Certain species of unrelated families of flowering plants Arecaceae, Scrophulariaceae, Fabaceae, Apocynaceae, and Acanthaceae are plietesial.[1] This type of life history is especially well known among certain bamboos (family Poaceae) some of which have a life cycle of 40 to 50 years.[2]
It is not clear why gregarious flowering after long vegetative intervals would be associated with death after flowering, although both are associated with higher reproductive outputs.[3]
There is considerable variation in life history for Strobilanthes.[4] Most known plietesial Strobilanthes take between 10 and 15 years (usually 12; although reports of 5 to 9 year cycles also have been made[5]) to flower gregariously, set seed, and die. The flowering periodicity in all individuals is rarely 100%, with the result that flowering of rare individuals in non-mass-flowering years is not uncommon. In some species, mass flowering occurs over a wide area on a species-specific cycle; in other species, populations in different regions follow their own cycles. Some species flower gregariously in certain years but do not die following the mass flowering, and are therefore not plietesial.

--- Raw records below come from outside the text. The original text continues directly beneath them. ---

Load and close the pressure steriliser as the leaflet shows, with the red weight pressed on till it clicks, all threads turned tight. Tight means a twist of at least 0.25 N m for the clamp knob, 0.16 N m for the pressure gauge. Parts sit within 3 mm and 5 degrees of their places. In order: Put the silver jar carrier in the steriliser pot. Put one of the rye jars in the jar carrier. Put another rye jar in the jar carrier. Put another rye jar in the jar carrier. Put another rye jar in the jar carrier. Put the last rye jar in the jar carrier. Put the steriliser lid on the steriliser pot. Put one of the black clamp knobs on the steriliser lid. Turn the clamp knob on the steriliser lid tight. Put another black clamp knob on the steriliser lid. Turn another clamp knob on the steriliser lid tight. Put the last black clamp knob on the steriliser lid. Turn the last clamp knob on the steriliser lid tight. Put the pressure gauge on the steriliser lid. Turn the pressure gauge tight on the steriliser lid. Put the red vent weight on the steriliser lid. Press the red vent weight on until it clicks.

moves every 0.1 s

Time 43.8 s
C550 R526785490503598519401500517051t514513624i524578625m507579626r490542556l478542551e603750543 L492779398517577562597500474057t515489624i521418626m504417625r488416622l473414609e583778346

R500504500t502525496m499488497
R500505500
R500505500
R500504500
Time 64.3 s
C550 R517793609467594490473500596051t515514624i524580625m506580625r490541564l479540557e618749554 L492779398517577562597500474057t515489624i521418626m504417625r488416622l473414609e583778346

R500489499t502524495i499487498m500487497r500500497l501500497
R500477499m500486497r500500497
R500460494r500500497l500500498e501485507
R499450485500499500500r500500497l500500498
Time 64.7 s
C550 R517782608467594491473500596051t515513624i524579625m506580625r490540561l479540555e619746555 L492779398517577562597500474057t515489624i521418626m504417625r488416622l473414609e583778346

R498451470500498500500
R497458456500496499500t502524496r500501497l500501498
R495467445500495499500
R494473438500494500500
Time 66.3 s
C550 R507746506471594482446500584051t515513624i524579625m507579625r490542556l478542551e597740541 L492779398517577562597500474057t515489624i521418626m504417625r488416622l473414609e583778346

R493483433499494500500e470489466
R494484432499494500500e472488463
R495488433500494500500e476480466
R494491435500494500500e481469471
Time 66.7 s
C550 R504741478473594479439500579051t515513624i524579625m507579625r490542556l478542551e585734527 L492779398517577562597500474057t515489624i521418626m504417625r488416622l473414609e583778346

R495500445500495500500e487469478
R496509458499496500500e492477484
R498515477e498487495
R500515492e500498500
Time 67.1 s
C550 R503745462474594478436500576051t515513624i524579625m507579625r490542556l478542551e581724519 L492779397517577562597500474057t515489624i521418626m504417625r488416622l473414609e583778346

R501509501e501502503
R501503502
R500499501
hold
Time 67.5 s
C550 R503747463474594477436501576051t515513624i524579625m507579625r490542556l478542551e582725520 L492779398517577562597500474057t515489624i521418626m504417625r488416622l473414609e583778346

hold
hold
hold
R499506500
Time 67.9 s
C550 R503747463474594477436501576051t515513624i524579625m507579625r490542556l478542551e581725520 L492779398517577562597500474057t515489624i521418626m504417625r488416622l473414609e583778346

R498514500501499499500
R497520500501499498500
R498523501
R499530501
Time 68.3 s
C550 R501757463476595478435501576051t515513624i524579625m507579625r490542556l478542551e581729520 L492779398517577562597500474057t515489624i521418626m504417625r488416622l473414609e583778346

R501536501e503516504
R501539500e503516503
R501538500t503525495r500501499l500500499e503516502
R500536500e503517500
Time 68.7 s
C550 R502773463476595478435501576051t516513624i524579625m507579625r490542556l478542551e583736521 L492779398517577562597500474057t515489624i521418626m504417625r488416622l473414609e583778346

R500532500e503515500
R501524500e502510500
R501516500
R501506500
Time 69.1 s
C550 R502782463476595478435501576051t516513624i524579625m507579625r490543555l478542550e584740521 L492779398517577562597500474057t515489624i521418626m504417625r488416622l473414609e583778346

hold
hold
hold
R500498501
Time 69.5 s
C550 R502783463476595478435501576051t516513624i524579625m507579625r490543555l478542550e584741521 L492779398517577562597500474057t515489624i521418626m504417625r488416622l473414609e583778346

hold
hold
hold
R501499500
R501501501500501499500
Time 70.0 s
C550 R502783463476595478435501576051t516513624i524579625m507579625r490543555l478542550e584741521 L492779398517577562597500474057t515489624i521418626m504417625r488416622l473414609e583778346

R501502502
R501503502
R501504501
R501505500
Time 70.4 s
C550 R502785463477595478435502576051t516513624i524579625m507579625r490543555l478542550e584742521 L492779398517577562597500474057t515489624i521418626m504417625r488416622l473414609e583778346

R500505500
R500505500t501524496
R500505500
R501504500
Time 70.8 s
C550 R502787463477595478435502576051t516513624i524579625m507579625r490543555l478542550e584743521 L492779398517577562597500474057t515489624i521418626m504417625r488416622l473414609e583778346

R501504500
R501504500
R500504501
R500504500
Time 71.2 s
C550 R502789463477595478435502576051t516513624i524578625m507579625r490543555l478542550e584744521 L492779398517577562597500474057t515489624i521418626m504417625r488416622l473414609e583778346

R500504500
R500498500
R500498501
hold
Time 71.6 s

At least one species exhibits different flowering patterns in different portions of its range. The perennial Strobilanthes wallichii flowers annually in the eastern Himalayan portion of its range and plietesially in the western Himalayan portion (Wood 1994). Literature reports of life history for some taxa are ambiguous. For example, Robinson (1935) noted a 12 year plietesial cycle for S. consanguineus C.B. Clarke whereas Bowden (1950) indicated that this species flowers every year. Such discrepancies likely result either from misidentifications of or life history variations within taxa.[1]